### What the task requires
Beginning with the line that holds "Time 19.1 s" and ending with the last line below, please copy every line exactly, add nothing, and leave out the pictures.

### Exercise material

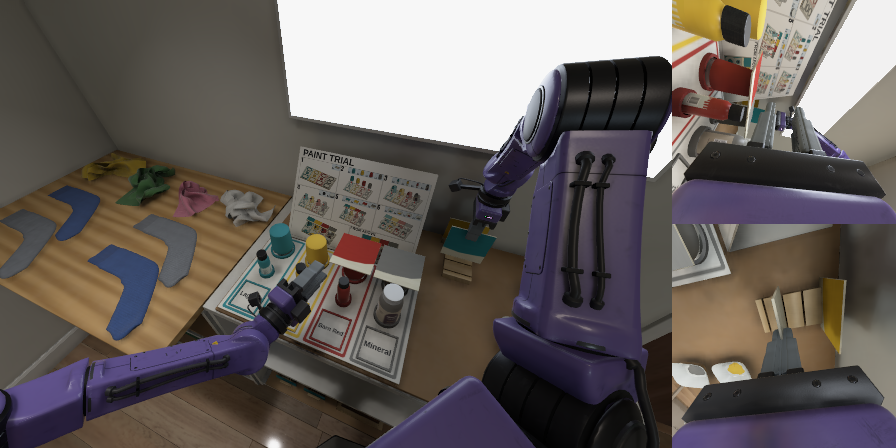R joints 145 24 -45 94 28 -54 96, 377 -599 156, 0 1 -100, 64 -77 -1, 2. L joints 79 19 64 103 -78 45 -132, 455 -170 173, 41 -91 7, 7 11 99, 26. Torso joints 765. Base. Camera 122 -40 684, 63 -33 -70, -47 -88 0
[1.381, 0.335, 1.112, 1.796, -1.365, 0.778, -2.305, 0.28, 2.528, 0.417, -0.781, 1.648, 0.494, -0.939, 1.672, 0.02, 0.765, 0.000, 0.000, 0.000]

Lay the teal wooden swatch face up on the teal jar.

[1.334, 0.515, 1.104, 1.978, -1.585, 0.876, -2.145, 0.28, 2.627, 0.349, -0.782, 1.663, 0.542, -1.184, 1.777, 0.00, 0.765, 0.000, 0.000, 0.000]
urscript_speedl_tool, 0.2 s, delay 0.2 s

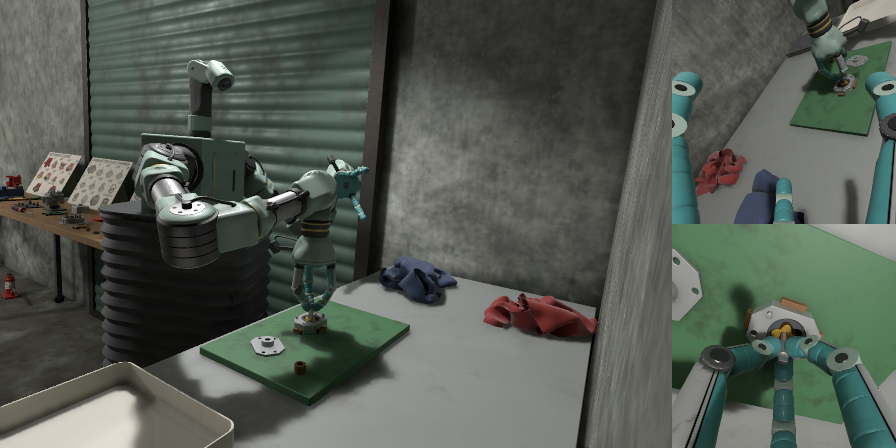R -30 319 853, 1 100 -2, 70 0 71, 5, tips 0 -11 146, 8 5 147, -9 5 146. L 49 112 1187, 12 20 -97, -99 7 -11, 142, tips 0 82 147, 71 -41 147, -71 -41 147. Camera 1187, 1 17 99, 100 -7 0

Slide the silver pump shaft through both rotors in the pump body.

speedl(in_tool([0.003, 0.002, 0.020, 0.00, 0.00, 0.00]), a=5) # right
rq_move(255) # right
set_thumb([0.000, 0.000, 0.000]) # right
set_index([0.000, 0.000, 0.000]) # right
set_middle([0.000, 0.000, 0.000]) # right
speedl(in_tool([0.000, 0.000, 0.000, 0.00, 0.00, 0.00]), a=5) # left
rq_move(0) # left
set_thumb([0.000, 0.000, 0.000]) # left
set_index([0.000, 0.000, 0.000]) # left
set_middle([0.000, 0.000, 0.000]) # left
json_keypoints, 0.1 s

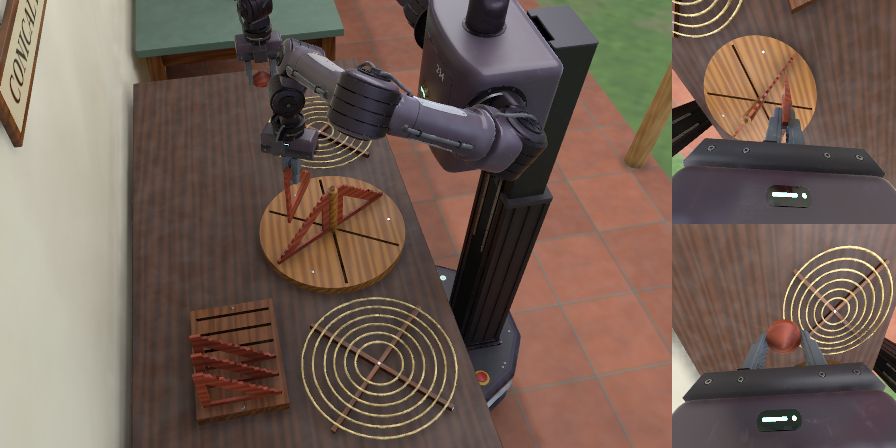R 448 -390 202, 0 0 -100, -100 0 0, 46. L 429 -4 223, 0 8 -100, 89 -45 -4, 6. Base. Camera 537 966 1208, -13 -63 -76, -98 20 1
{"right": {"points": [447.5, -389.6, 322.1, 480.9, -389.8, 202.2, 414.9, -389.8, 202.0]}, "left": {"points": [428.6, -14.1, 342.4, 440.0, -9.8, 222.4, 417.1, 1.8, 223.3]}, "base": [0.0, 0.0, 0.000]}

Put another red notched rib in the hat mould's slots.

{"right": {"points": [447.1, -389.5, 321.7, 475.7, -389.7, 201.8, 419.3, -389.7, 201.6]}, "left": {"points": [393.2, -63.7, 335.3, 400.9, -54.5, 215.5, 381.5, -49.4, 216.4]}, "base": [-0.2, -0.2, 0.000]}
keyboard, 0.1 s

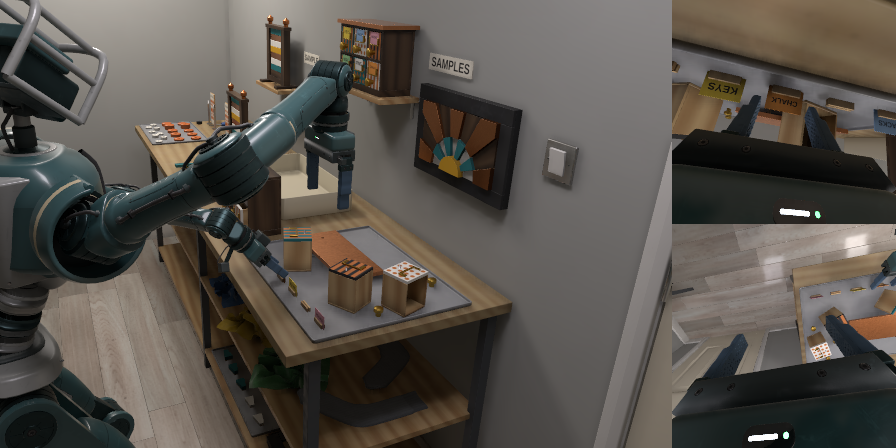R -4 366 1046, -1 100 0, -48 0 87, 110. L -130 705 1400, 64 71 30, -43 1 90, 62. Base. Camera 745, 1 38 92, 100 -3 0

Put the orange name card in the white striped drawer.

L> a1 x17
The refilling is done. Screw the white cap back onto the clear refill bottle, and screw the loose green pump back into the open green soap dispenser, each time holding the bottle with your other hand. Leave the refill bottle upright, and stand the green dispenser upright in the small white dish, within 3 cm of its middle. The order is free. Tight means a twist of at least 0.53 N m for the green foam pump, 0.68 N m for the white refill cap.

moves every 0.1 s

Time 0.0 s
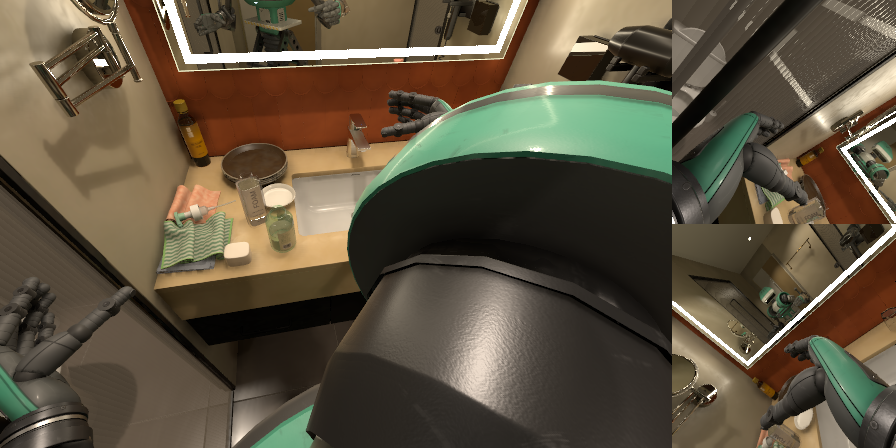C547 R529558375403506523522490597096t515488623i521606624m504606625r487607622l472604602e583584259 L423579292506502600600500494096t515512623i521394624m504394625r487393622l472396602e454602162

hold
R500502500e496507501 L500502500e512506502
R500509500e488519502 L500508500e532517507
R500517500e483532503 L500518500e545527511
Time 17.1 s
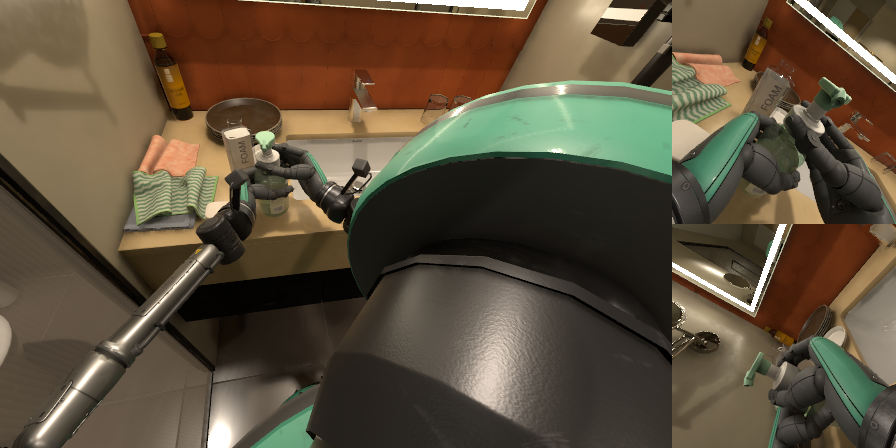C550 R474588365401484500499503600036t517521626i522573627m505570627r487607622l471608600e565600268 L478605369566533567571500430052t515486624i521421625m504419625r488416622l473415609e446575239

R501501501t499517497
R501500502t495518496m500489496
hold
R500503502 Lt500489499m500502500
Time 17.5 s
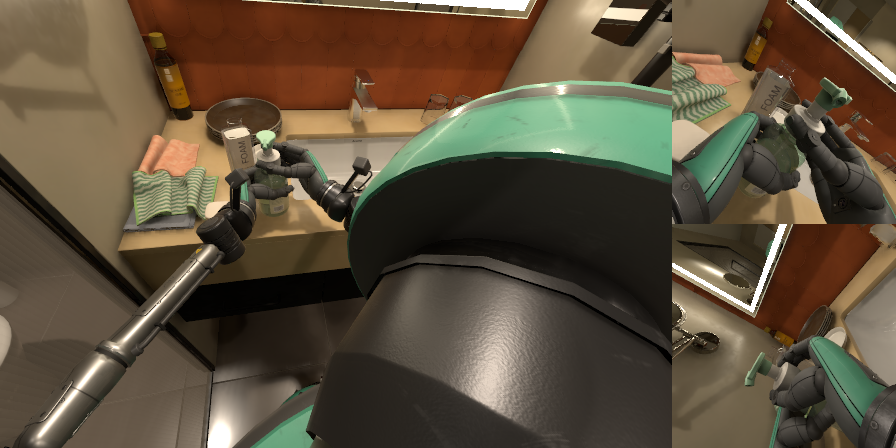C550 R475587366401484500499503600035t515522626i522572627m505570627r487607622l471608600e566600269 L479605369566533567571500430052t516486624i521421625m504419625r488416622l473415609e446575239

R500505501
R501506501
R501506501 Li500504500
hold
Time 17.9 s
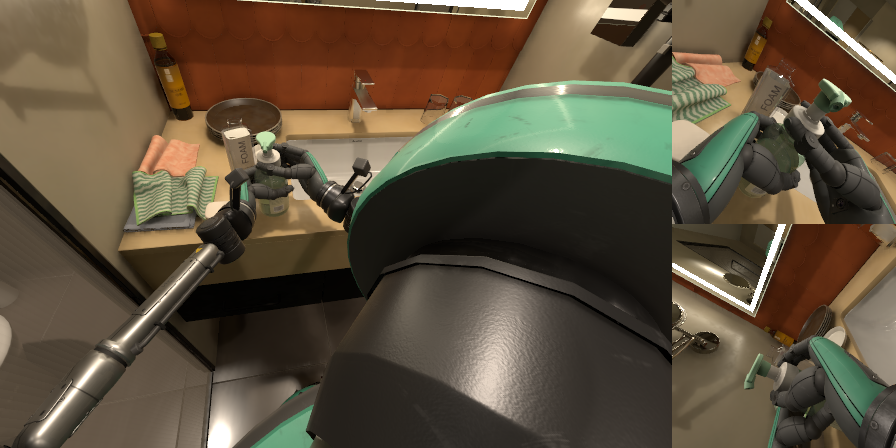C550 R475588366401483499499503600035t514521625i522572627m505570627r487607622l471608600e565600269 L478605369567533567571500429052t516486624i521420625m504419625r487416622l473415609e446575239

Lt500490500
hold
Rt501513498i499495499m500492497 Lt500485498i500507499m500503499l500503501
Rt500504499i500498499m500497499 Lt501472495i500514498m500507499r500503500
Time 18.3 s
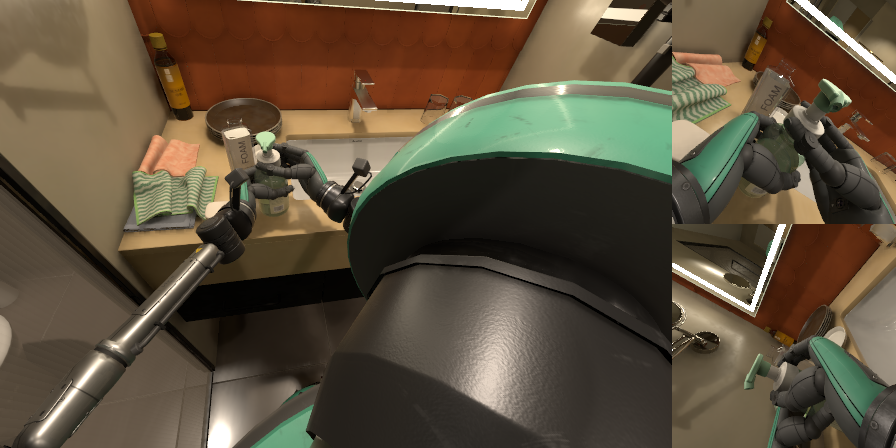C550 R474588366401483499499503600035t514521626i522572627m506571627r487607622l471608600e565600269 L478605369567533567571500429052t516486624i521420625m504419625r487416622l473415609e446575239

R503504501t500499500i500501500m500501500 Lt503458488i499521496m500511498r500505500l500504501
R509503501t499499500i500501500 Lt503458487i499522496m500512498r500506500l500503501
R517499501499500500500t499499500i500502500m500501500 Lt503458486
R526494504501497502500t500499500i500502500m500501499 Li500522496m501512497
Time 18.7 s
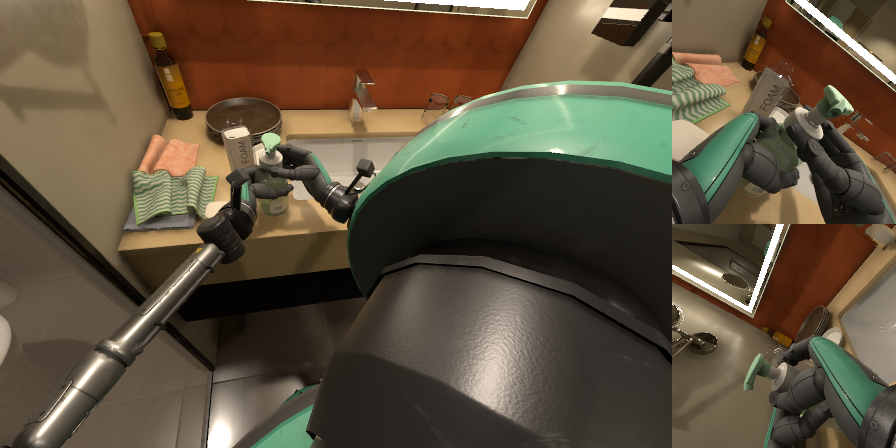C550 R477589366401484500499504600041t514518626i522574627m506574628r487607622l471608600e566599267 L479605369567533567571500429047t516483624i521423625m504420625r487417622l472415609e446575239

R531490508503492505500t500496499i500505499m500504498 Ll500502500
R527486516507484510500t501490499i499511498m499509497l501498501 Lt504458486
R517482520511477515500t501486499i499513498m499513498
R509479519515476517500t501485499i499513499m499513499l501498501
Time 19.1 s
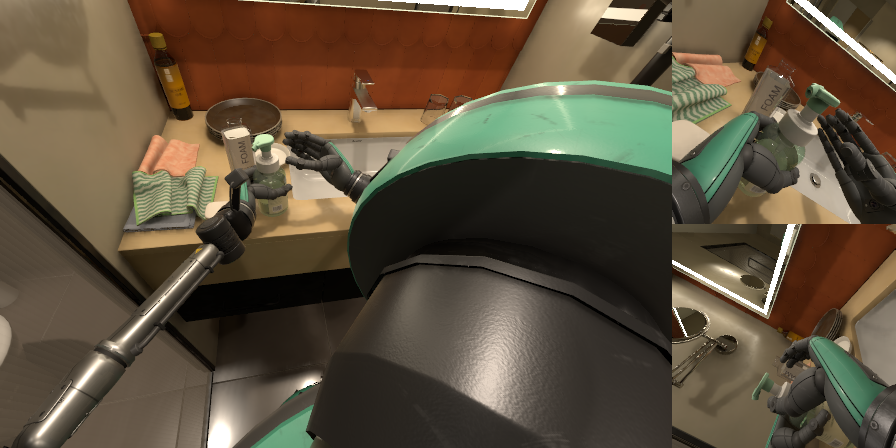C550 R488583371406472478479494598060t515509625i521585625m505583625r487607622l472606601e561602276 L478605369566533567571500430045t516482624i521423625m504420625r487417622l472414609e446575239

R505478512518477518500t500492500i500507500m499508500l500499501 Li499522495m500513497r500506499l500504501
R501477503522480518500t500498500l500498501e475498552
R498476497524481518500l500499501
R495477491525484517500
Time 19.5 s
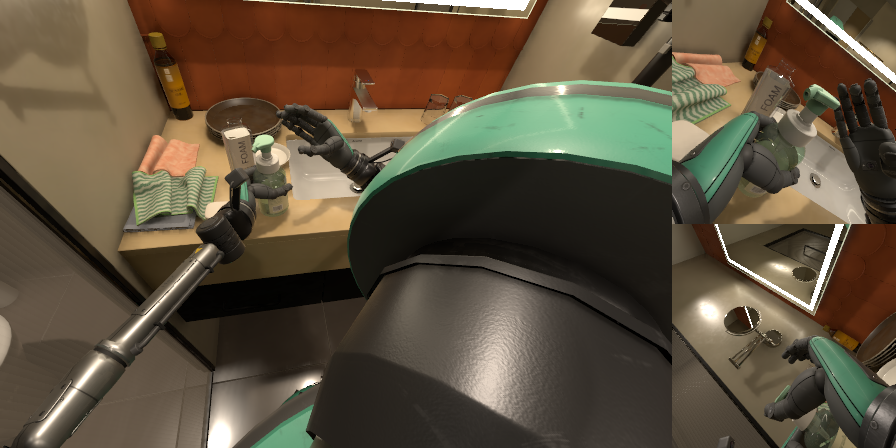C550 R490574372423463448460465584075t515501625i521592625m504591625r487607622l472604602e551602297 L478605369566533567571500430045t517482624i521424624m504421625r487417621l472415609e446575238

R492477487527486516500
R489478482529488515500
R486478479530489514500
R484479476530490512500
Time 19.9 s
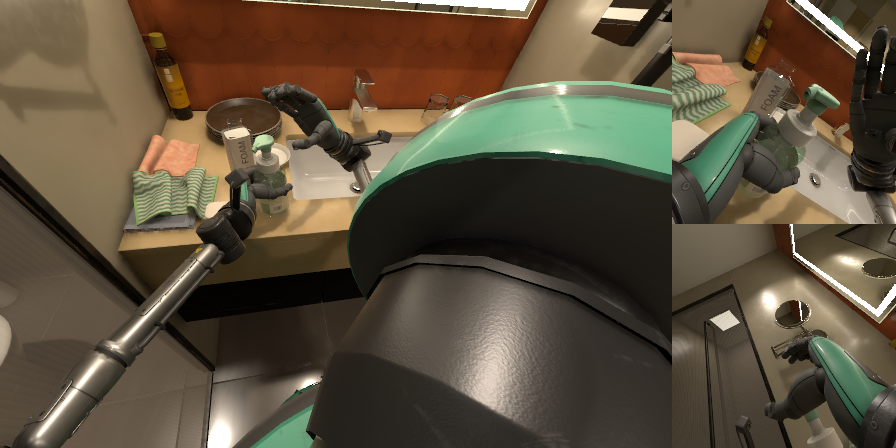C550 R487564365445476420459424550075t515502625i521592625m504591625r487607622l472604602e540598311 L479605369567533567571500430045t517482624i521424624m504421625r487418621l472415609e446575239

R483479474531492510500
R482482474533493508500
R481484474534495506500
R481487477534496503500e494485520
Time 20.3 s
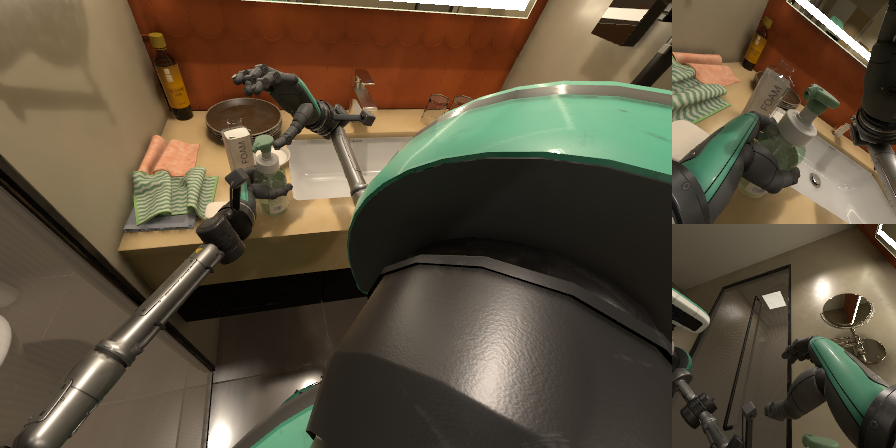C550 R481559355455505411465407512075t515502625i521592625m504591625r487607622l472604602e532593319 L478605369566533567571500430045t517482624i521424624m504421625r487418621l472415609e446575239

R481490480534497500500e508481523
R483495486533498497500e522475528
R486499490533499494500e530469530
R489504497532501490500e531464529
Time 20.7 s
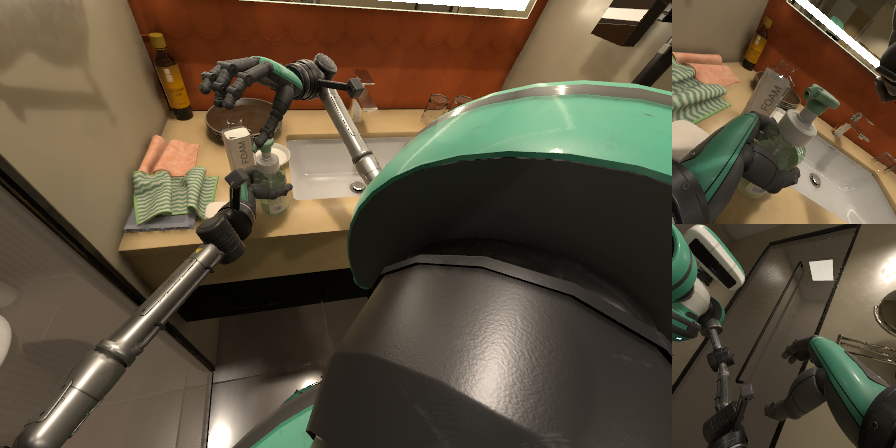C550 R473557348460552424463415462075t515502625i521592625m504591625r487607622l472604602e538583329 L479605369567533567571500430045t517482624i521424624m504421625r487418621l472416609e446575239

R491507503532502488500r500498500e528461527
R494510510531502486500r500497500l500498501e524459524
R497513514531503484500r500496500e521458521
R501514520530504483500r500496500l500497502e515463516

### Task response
Time 19.1 s
C550 R488583371406472478479494598060t515509625i521585625m505583625r487607622l472606601e561602276 L478605369566533567571500430045t516482624i521423625m504420625r487417622l472414609e446575239

R505478512518477518500t500492500i500507500m499508500l500499501 Li499522495m500513497r500506499l500504501
R501477503522480518500t500498500l500498501e475498552
R498476497524481518500l500499501
R495477491525484517500
Time 19.5 s
C550 R490574372423463448460465584075t515501625i521592625m504591625r487607622l472604602e551602297 L478605369566533567571500430045t517482624i521424624m504421625r487417621l472415609e446575238

R492477487527486516500
R489478482529488515500
R486478479530489514500
R484479476530490512500
Time 19.9 s
C550 R487564365445476420459424550075t515502625i521592625m504591625r487607622l472604602e540598311 L479605369567533567571500430045t517482624i521424624m504421625r487418621l472415609e446575239

R483479474531492510500
R482482474533493508500
R481484474534495506500
R481487477534496503500e494485520
Time 20.3 s
C550 R481559355455505411465407512075t515502625i521592625m504591625r487607622l472604602e532593319 L478605369566533567571500430045t517482624i521424624m504421625r487418621l472415609e446575239

R481490480534497500500e508481523
R483495486533498497500e522475528
R486499490533499494500e530469530
R489504497532501490500e531464529
Time 20.7 s
C550 R473557348460552424463415462075t515502625i521592625m504591625r487607622l472604602e538583329 L479605369567533567571500430045t517482624i521424624m504421625r487418621l472416609e446575239

R491507503532502488500r500498500e528461527
R494510510531502486500r500497500l500498501e524459524
R497513514531503484500r500496500e521458521
R501514520530504483500r500496500l500497502e515463516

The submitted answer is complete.